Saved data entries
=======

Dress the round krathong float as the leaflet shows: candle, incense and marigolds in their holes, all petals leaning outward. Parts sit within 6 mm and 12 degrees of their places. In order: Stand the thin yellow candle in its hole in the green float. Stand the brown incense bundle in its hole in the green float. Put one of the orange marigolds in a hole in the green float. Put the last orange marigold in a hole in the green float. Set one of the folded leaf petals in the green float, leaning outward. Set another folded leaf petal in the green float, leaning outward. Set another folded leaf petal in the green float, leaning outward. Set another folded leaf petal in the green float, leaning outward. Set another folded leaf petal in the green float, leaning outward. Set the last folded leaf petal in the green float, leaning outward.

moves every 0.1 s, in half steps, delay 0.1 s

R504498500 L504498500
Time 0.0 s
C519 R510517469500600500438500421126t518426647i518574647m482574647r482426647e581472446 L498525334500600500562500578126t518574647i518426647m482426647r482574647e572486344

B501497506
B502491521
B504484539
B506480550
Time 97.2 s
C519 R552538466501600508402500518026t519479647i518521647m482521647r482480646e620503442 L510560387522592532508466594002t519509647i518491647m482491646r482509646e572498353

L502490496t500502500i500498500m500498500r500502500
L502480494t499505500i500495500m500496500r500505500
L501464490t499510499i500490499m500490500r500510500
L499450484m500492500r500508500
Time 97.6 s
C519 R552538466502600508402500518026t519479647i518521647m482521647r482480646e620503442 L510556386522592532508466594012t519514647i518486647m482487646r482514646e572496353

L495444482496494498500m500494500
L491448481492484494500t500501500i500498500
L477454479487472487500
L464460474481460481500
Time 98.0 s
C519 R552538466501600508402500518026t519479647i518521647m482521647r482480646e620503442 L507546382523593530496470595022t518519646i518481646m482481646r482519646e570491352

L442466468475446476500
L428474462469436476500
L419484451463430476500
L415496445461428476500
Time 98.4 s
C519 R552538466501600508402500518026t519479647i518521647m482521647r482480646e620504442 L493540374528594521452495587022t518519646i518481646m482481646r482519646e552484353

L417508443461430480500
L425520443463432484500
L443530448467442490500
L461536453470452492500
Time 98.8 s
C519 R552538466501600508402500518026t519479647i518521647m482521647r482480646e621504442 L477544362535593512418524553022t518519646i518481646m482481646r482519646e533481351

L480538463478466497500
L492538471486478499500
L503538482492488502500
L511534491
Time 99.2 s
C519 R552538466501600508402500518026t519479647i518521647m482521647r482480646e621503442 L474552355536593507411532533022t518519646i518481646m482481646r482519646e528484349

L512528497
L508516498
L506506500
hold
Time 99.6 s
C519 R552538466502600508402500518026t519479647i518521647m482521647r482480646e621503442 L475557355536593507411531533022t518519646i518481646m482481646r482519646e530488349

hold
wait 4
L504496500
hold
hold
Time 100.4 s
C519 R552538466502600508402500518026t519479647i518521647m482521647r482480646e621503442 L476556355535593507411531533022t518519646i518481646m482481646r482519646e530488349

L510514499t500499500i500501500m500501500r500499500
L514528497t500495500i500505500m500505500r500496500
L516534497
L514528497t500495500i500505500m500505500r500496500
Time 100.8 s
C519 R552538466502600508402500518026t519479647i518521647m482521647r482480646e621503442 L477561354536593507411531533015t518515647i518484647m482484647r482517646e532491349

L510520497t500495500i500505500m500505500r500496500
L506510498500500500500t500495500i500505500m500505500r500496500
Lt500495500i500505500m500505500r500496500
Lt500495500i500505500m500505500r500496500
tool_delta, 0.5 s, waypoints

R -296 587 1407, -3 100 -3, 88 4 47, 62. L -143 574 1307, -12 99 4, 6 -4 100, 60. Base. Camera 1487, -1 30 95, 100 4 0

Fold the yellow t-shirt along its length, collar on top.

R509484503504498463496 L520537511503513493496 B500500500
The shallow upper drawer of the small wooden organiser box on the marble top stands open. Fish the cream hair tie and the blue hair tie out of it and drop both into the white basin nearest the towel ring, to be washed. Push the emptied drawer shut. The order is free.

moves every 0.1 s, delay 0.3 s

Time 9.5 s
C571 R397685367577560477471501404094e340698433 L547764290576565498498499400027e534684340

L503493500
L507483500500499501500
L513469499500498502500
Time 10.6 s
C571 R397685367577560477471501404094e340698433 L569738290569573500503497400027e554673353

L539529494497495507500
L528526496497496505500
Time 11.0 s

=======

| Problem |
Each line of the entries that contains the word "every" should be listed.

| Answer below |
moves every 0.1 s, in half steps, delay 0.1 s
moves every 0.1 s, delay 0.3 s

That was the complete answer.